In November, the borough was considering instituting an earned income tax (EIT), which would have cost employees who live and/or work in the borough one percent of their paychecks. The tax was projected to bring in about $360,000 in revenue. Much of this money would go toward updating the borough’s aging infrastructure, which has been getting battered by rainfall every year in recent memory.

Residents came out in full force, providing one impassioned speech after another to decry the proposed EIT as an unfair burden that would hurt local employers.

The borough voted through the EIT, despite the residents’ opposition. However, at the following meeting, councilor and finance committee chair William McAllister proposed an alternative. He said that he could trim the budget by about $150,000 and raise the millage rate to bring in an additional $200,000 in property taxes, eliminating the need for EIT.

Councilor Jim Hamill spoke out against this idea. For one, he had concerns that McAllister hadn’t provided specifics about where these cuts would be made. Second, he felt that raising property taxes would be overburdensome on residents who may be already struggling to keep a roof over their heads.

After some heated back and forth between McAllister and Hamill, the council eventually voted, 5-2, to scrap EIT in favor of budget cuts and higher property taxes. McAllister said he would have the specifics on those cuts at the next meeting.

More than $480K in cuts

At the most recent meeting, McAllister explained how he had trimmed the budget by significantly more than the $150,000 he had promised.

The cuts came from a range of sources. After securing “the reconciled balance of the checking account for the general fund,” McAllister said “the funds there actually increased.”

An emergency repair project slated for a dilapidated retaining wall on Castle Street will cost $60,000 less than anticipated. 

The invoices for November have been paid, thereby reducing another $159,000 from the borough’s expenditures. 

The salary for the newly created borough manager position has been reduced by $30,000 to an annual salary of $100,000.

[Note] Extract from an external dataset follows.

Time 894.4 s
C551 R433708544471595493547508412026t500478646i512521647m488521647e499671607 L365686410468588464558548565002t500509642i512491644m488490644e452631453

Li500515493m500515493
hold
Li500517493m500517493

McAllister also eliminated $5,000 for new parking meters, as the borough is no longer planning to purchase any in the coming year. Finally, future projects that the DPW will likely not be able to get to in 2024 were taken out of the budget, cutting an additional $3,600.

With these cuts, the advertised, balanced budget comes out to $5,473,797 in both expenditures and revenue.

Stormwater vote

Hamill expressed concern that the expenditures slated for stormwater repairs, which came in at just over $300,000 in the draft budget, were too conservative given past stormwater costs.

“In this calendar year, we’ve spent three-quarters of a million dollars on stormwater,” Hamill said. “How are we arriving at the $310,000?”

A budget is “an estimate, not a fact” responded McAllister, who also chairs the stormwater committee. He said that if the stormwater costs prove to be higher, the borough would secure financing to cover that. 

Hamill noted that interest rates for borrowing are “extremely high” and said he just wanted to be “realistic with taxpayers.”

“We just spent $750,000 of taxpayer money to fix stormwater issues in 2023. If you think 2024 is going to be a bargain, or not incur that significant amount of revenues, I think you’re doing a disservice to the public.” 

McAllister said that if stormwater costs prove to be inordinately high, the borough might create a stormwater authority and the expenses will be “dealt out to the people who are responsible for impervious surfaces [which do not absorb stormwater] around the community.”

After this discussion, the council held a roll-call vote to tentatively adopt the budget as presented. Councilors Michael Augello, Tiffany Rogers, David Nilsen, Jason Newbon and McAllister all voted yes. Hamill cast the lone no vote. Councilor Eric Cooley was not in attendance.

The budget is available for inspection at Borough Hall on Main Street and online at www.honesdaleborough.com. The council will meet again on Thursday, December 28, to officially adopt the budget, though it may be reopened again in January.